The appalling bigotry and bias of London’s police force has been obvious for years – and the police leadership does not appear inclined to do anything about it, writes CLAUDIA WEBBE

A general view of Charing Cross police station in London

LAST WEEK, the BBC in its headline reported a “hidden culture” of racism and misogyny in the Metropolitan Police. In its article announcing its findings, the BBC said that “Serving Metropolitan Police officers called for immigrants to be shot, revelled in the use of force and were dismissive of rape claims in footage captured by a Panorama undercover reporter.”

But even the BBC’s article confirmed that its own headline was misleading. It goes on to note that: “The evidence of misogyny and racism challenges the Met’s promise to have tackled what it called ‘toxic behaviours’ after the murder of Sarah Everard by a serving police officer.”
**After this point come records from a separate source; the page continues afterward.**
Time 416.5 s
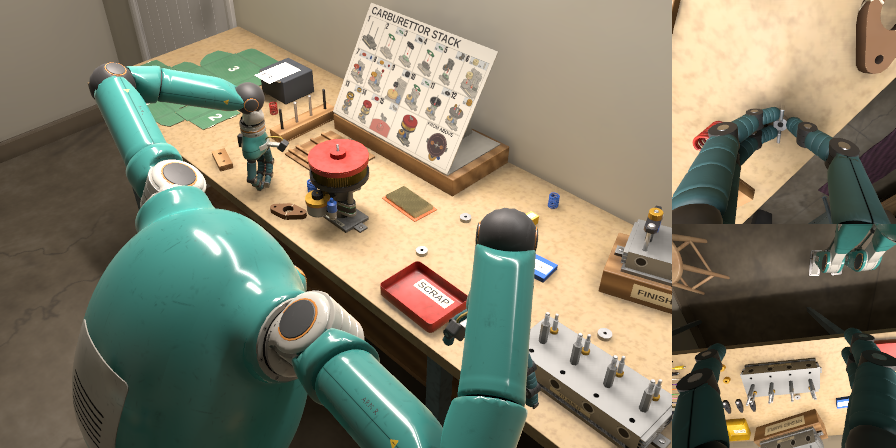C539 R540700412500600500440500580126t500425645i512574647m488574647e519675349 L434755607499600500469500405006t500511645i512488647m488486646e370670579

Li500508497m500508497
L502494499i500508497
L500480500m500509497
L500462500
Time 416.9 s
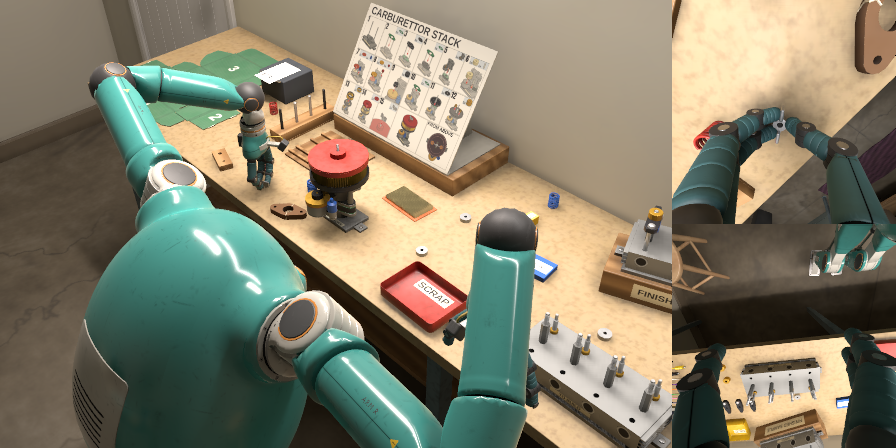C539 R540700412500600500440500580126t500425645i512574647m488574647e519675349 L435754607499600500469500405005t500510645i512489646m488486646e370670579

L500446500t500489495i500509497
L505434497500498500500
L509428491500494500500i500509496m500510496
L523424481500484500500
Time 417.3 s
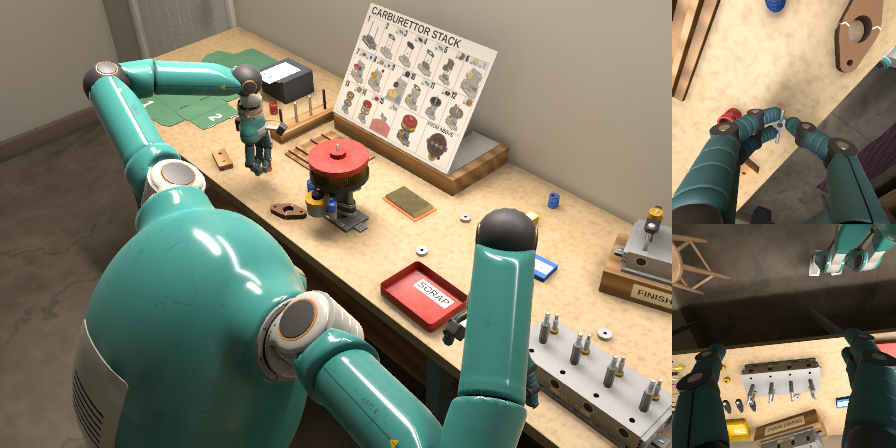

The article lists, among other horrific examples, a male sergeant dismissing evidence of a domestic abuser stamping on the stomach of a pregnant woman; other officers discussing the murder and castration of immigrants for as little as “overstaying their visa”; one male officer offering to provide a statement blaming an arrested man after another officer broke the man’s leg and describing immigrants as “scum” and an “invasion”; another describing how to snap an arrestee’s finger tendons in order to take fingerprints by force; and another on his first meeting with the undercover reporter, happily recounting how he had repeatedly “whacked the shit” out of a restrained man and got away with it.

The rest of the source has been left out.